Masterson was growing weary. He said, “I appreciate that, officer. Any damages to the town will be paid by either the Rio Grande,” he indicated Lamborn, or the Santa Fe–”

“I’m sure we’ll get the logistics worked out on all the broken windows,” Phippenney observed wryly. “Most of the damage seems to be Rio Grande inflicting damage to their own property so it’s hardly my concern at any rate. May I ask if you have had any deaths or significant injuries among your own men due to this… fracas?”

“We’ve had one death. Technically, not mine, per se, but a Santa Fe telegraph officer named Harry Jennings.”

“Shot in the back, no less,” Holliday offered.

“That charge will be added to these others, I am sure.” Behind him officer Bilby used a short stub of pencil to scribble something in his notebook. Phippenney turned to the Pueblo men as he spoke. “I am authorized to arrest Denver and Rio Grande engineer John A McMurtrie, Pueblo Town town marshal Desmond and sheriff Henley Price.”

Masterson glanced at Holliday and Thompson in surprise. They watched amazed as Phippenney and Bilby disarmed Desmond and Price and took the men into custody.

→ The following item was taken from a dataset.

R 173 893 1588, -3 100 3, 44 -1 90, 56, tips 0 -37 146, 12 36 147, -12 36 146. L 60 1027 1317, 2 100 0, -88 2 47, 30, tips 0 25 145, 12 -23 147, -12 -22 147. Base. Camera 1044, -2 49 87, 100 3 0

Weitbrec stepped back but asked calmly enough if he were expected to supply McMurtrie to the police station. Phippenney informed him that another set of officers already had McMurtrie in custody. Weitbrec took another step back, pulling Lamborn with him as Desmond and Price protested and struggled.

“Gentlemen!” Bilby barked. “I’ll take you in handcuffs if I hafta. But it won’t look good for either of you.”

Desmond hesitated and Price shrugged himself loose from Bilby, but stood meekly enough on his own. Desmond growled. “What could we possibly be charged with?”

“Murder and conspiracy to commit murder.”

Price screamed, “The hell you say!”

“The truth is that the three of you met and planned this attack on the Rio Grande roundhouse and depot. In that meeting you agreed to hand out weapons to men you purposely liquored up for the enterprise. The district attorney is bringing you before a grand jury–”

“But the Rio Grande hired us!”

Phippenney looked disgusted. “You don’t work for the Rio Grande, sheriff. You work for the county and the town of Pueblo.”

Price sputtered, but stopped struggling. As far as Masterson could see, Desmond seemed surprisingly resigned to his arrest.

Phippenney explained, “You’ll be given a hearing and allowed to clear your names, but for now, we have some hurting families who require answers, if not justice.”

Price fell silent at that statement.

Phippenney tapped his hat to Masterson. “Gentlemen.”

Desmond and Price allowed themselves to be lead away. Masterson took a moment to collect himself. “Well, Mr. Weitbrec. I assume you’ll allow a Santa Fe train to make a run to Grape Creek at least long enough for us to collect our gear and leave this fair state.”

“I understand the Santa Fe has a train being readied for your men at their roundhouse across town. It’s only a short walk. Getting the cannon out of our turn-table is likely to be the real issue. Can you tell me how you got it down there?”

Ben Thompson grinned. “Shoved it. It’s amazing what a hundred men can accomplish when they’re needing to work off steam.”

Weitbrec glanced from Thompson back to Masterson. Masterson shrugged.

Lamborn said under his breath, “How does Dodge put up with you all?” That brought a round of laughter.

“By the time we get back to Dodge, Dodge is going to be wondering why they let us back in,” Holliday admitted.